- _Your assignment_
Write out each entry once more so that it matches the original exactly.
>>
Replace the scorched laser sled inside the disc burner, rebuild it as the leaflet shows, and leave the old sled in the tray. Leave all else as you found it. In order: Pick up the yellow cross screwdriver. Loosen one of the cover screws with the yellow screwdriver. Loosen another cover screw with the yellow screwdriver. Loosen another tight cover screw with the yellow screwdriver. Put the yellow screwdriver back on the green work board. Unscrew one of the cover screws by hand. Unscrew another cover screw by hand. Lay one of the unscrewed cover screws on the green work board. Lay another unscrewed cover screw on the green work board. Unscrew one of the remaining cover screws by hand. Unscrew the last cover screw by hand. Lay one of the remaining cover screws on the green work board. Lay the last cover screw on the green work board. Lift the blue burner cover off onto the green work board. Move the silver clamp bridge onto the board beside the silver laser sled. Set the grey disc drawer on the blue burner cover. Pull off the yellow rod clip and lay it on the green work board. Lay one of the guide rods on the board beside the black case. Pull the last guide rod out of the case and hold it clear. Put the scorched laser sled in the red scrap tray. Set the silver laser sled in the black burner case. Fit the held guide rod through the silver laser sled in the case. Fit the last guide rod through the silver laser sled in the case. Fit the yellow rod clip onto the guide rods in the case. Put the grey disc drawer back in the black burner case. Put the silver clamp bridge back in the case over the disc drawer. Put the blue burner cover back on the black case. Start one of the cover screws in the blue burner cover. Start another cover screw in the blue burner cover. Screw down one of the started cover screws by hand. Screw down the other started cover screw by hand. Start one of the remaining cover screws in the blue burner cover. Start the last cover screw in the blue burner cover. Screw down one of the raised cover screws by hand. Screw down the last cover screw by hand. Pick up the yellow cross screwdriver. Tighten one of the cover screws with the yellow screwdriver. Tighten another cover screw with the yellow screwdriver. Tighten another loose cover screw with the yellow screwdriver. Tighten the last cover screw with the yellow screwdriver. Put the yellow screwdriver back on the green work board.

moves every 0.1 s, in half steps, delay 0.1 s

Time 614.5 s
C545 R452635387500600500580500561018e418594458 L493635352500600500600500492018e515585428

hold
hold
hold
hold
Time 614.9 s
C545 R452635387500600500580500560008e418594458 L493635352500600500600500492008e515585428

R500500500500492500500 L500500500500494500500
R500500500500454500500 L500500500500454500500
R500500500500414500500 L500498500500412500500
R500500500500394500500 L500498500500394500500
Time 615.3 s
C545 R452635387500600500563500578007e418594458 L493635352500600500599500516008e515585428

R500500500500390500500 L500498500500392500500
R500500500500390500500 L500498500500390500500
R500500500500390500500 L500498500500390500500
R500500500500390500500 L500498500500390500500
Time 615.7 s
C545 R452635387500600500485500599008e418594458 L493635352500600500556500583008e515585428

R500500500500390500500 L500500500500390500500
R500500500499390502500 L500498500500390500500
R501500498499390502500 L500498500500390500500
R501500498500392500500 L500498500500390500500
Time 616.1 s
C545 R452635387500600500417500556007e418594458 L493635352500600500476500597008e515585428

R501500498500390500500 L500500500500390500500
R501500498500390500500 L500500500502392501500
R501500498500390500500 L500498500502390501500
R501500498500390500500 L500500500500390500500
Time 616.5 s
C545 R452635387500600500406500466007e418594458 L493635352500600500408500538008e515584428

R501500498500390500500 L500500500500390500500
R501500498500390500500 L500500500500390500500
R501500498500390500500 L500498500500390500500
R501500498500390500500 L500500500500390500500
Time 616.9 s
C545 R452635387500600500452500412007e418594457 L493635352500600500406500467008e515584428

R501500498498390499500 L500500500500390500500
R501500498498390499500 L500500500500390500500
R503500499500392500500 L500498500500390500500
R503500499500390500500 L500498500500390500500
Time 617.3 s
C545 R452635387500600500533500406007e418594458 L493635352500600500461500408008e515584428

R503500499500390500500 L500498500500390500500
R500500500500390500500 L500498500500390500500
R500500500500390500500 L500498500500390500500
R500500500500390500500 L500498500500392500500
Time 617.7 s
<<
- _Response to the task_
Replace the scorched laser sled inside the disc burner, rebuild it as the leaflet shows, and leave the old sled in the tray. Leave all else as you found it. In order: Pick up the yellow cross screwdriver. Loosen one of the cover screws with the yellow screwdriver. Loosen another cover screw with the yellow screwdriver. Loosen another tight cover screw with the yellow screwdriver. Put the yellow screwdriver back on the green work board. Unscrew one of the cover screws by hand. Unscrew another cover screw by hand. Lay one of the unscrewed cover screws on the green work board. Lay another unscrewed cover screw on the green work board. Unscrew one of the remaining cover screws by hand. Unscrew the last cover screw by hand. Lay one of the remaining cover screws on the green work board. Lay the last cover screw on the green work board. Lift the blue burner cover off onto the green work board. Move the silver clamp bridge onto the board beside the silver laser sled. Set the grey disc drawer on the blue burner cover. Pull off the yellow rod clip and lay it on the green work board. Lay one of the guide rods on the board beside the black case. Pull the last guide rod out of the case and hold it clear. Put the scorched laser sled in the red scrap tray. Set the silver laser sled in the black burner case. Fit the held guide rod through the silver laser sled in the case. Fit the last guide rod through the silver laser sled in the case. Fit the yellow rod clip onto the guide rods in the case. Put the grey disc drawer back in the black burner case. Put the silver clamp bridge back in the case over the disc drawer. Put the blue burner cover back on the black case. Start one of the cover screws in the blue burner cover. Start another cover screw in the blue burner cover. Screw down one of the started cover screws by hand. Screw down the other started cover screw by hand. Start one of the remaining cover screws in the blue burner cover. Start the last cover screw in the blue burner cover. Screw down one of the raised cover screws by hand. Screw down the last cover screw by hand. Pick up the yellow cross screwdriver. Tighten one of the cover screws with the yellow screwdriver. Tighten another cover screw with the yellow screwdriver. Tighten another loose cover screw with the yellow screwdriver. Tighten the last cover screw with the yellow screwdriver. Put the yellow screwdriver back on the green work board.

moves every 0.1 s, in half steps, delay 0.1 s

Time 614.5 s
C545 R452635387500600500580500561018e418594458 L493635352500600500600500492018e515585428

hold
hold
hold
hold
Time 614.9 s
C545 R452635387500600500580500560008e418594458 L493635352500600500600500492008e515585428

R500500500500492500500 L500500500500494500500
R500500500500454500500 L500500500500454500500
R500500500500414500500 L500498500500412500500
R500500500500394500500 L500498500500394500500
Time 615.3 s
C545 R452635387500600500563500578007e418594458 L493635352500600500599500516008e515585428

R500500500500390500500 L500498500500392500500
R500500500500390500500 L500498500500390500500
R500500500500390500500 L500498500500390500500
R500500500500390500500 L500498500500390500500
Time 615.7 s
C545 R452635387500600500485500599008e418594458 L493635352500600500556500583008e515585428

R500500500500390500500 L500500500500390500500
R500500500499390502500 L500498500500390500500
R501500498499390502500 L500498500500390500500
R501500498500392500500 L500498500500390500500
Time 616.1 s
C545 R452635387500600500417500556007e418594458 L493635352500600500476500597008e515585428

R501500498500390500500 L500500500500390500500
R501500498500390500500 L500500500502392501500
R501500498500390500500 L500498500502390501500
R501500498500390500500 L500500500500390500500
Time 616.5 s
C545 R452635387500600500406500466007e418594458 L493635352500600500408500538008e515584428

R501500498500390500500 L500500500500390500500
R501500498500390500500 L500500500500390500500
R501500498500390500500 L500498500500390500500
R501500498500390500500 L500500500500390500500
Time 616.9 s
C545 R452635387500600500452500412007e418594457 L493635352500600500406500467008e515584428

R501500498498390499500 L500500500500390500500
R501500498498390499500 L500500500500390500500
R503500499500392500500 L500498500500390500500
R503500499500390500500 L500498500500390500500
Time 617.3 s
C545 R452635387500600500533500406007e418594458 L493635352500600500461500408008e515584428

R503500499500390500500 L500498500500390500500
R500500500500390500500 L500498500500390500500
R500500500500390500500 L500498500500390500500
R500500500500390500500 L500498500500392500500
Time 617.7 s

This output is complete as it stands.